One way is to solve problems. You acquire new information by solving a problem. There's something you have to find.
How do I go about finding it? What do I do? You can acquire information by problem solving. And we're, as humans compared to other mammalian species, we're quite good at that. But there's another way we can obtain information, a way that is unique to humans.
We can obtain information from other people. We're really, really good at that. In fact, in terms of the amount of information we can obtain from other people, we're unique.
We can obtain enormous amounts of information from other people. That is probably the defining characteristic of being a human. There's no other species.
Other species can obtain information from other members of the species, but tiny amounts. We can obtain enormous amounts of information from other people, and we're unique in that respect. We stand alone amongst the mammalian species, and probably the reason we've become the dominant species is because of that skill.
No other species does that. So, there are those two ways of obtaining information, either by problem solving, which we only use in the normal course of events when we can't obtain information from other people. Problem solving is a slow, inefficient way of obtaining information, and anybody who's conducted research can confirm that.
It's a long, slow, difficult process. It can take us years and years and years to discover something by problem solving, and what we discover can be transmitted to somebody else, literally in a few minutes sometimes, depending on the nature of what it is we're talking about. The easiest, most efficient way of obtaining information, and we've evolved to obtain information in both those ways, but the most efficient way is by getting it from other people.
Irrespective of how you get it, that information has to be processed, and it's processed in a structure called working memory. We're pushing on with human cognitive architecture here.
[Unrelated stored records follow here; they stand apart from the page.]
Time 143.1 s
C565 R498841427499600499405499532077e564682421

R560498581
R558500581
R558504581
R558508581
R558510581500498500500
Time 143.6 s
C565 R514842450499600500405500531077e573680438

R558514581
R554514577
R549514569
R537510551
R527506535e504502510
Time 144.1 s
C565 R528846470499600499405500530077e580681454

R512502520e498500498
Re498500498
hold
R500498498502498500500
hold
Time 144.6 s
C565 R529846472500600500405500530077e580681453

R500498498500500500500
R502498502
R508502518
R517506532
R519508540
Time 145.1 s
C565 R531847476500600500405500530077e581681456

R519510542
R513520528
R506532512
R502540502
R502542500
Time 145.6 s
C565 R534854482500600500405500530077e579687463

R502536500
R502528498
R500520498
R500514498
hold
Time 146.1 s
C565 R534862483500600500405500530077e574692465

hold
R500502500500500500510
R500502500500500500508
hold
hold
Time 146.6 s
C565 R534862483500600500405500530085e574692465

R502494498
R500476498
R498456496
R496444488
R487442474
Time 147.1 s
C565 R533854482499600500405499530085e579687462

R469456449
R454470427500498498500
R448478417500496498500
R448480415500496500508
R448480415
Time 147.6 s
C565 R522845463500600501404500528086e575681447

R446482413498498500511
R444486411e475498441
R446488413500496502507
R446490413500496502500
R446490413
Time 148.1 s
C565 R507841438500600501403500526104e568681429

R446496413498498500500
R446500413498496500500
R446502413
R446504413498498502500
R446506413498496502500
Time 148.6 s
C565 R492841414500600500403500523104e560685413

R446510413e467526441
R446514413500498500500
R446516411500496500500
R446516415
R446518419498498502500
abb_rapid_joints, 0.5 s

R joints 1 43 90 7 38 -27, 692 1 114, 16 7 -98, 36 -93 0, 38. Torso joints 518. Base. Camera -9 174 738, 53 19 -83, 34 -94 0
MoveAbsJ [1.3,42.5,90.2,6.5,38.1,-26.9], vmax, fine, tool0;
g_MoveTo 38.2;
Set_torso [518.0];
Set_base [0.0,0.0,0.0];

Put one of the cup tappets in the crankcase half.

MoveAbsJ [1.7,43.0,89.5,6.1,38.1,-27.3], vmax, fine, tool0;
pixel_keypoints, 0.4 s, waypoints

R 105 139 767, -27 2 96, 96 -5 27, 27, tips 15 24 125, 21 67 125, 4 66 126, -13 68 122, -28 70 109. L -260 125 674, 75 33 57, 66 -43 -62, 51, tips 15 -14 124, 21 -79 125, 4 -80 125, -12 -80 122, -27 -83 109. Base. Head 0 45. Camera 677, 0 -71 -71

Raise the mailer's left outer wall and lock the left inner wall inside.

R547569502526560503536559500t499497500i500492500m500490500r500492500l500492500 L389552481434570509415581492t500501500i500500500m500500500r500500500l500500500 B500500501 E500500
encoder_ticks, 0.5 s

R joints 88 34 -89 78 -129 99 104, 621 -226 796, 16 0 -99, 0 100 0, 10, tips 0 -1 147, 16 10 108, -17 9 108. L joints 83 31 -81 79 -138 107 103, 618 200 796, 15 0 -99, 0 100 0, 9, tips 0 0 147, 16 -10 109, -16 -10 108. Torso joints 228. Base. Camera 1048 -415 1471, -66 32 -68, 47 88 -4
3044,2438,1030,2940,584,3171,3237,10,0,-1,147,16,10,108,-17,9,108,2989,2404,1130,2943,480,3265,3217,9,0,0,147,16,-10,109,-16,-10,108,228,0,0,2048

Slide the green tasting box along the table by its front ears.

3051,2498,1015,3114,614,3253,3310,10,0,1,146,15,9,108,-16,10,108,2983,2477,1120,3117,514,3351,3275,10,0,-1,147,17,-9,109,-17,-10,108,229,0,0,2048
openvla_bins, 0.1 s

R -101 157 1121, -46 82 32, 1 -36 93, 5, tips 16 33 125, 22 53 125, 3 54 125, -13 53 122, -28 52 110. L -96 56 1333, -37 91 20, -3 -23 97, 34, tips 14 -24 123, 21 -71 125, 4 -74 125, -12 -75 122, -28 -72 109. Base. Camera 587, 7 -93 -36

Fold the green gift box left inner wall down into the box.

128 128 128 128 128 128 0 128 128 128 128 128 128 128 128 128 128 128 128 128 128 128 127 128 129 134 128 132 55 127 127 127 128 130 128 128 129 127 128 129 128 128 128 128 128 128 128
Working memory has two, in some senses, peculiar characteristics when we're dealing with novel information.
First characteristic, it's extremely limited in capacity. We can memorize about seven items of information at any given time. Novel information, I'll be talking about familiar information later, but novel information, about seven items, no more than about that.
We can process no more than possibly two, three, maybe four items of information, where processing means putting them together in some way, relating them, dealing with them simultaneously. Two, three, four items of information, that's it. No more than that.
So, working memory, when dealing with novel information, is extremely limited.
Working memory can hold information for about 18 seconds, and after that, it's gone. We can hold it there longer by repeating it to ourselves. If there's something you need to remember, something new, then you keep saying it to yourself.
In that case, you can hold it indefinitely. If you don't repeat it to yourself, after 18 seconds, it's gone. Let's talk about long-term memory.
We can transfer information from working memory, with its limited duration and limited capacity, to long-term memory. And long-term memory, unlike working memory, it may have limits in duration and capacity, but if it does, we don't know where they are. Enormous capacity, enormous duration.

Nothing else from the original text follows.